## Thursday, October 2, 2014

### A Triangle Classic -- So many congruent parts but not enough...

∆ABC: AC=6,BC=9,AB=4
∆DEF: DE=6,DF=9
If angle BAC is congruent to angle EDF, EF=?

COREFLECTIONS...

1. Not that easy to find examples where two NONCONGRUENT triangles have 5 pairs of congruent parts!

2. This might drive home the meaning of important terms like corresponding parts, included vs non-included angles, etc

3. I used this example in the classroom to help students avoid jumping to conclusions! Geometry teachers love the play on words with "ASS-U-ME" but this example may be more about SSA and its reversal!

4. SAS is both a congruence and a similarity theorem/postulate. Once the student draws the diagram and labels corresponding parts carefully the similarity should become clearer. But do you think some students would match up the congruent sides before looking for proportional parts? Let me know if you use this at some point.

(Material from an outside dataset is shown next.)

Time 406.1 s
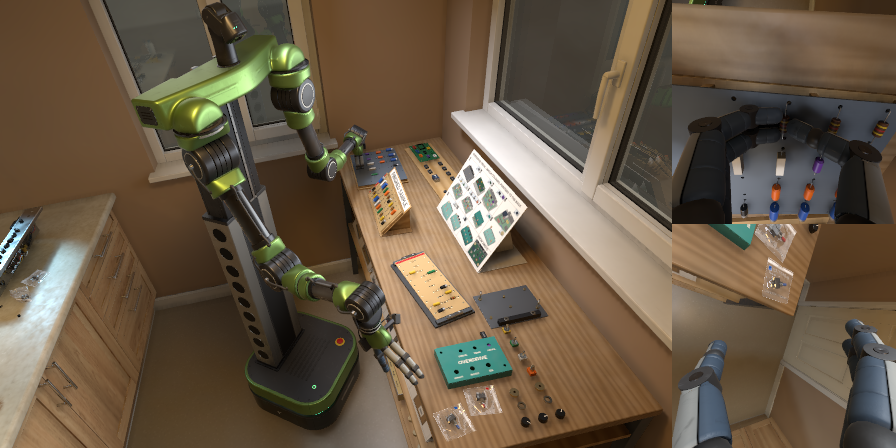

5. You might challenge your students to devise other pairs of similar triangles that have 2 pairs of congruent sides and three pairs of congruent angles. Maybe they'll notice the 2:3 ratio *within* each triangle as well as the 2:3 ratio between the triangles! Lots of interesting relationships there. Like 6 is the mean promotional (aka geometric mean) between 4 and 9!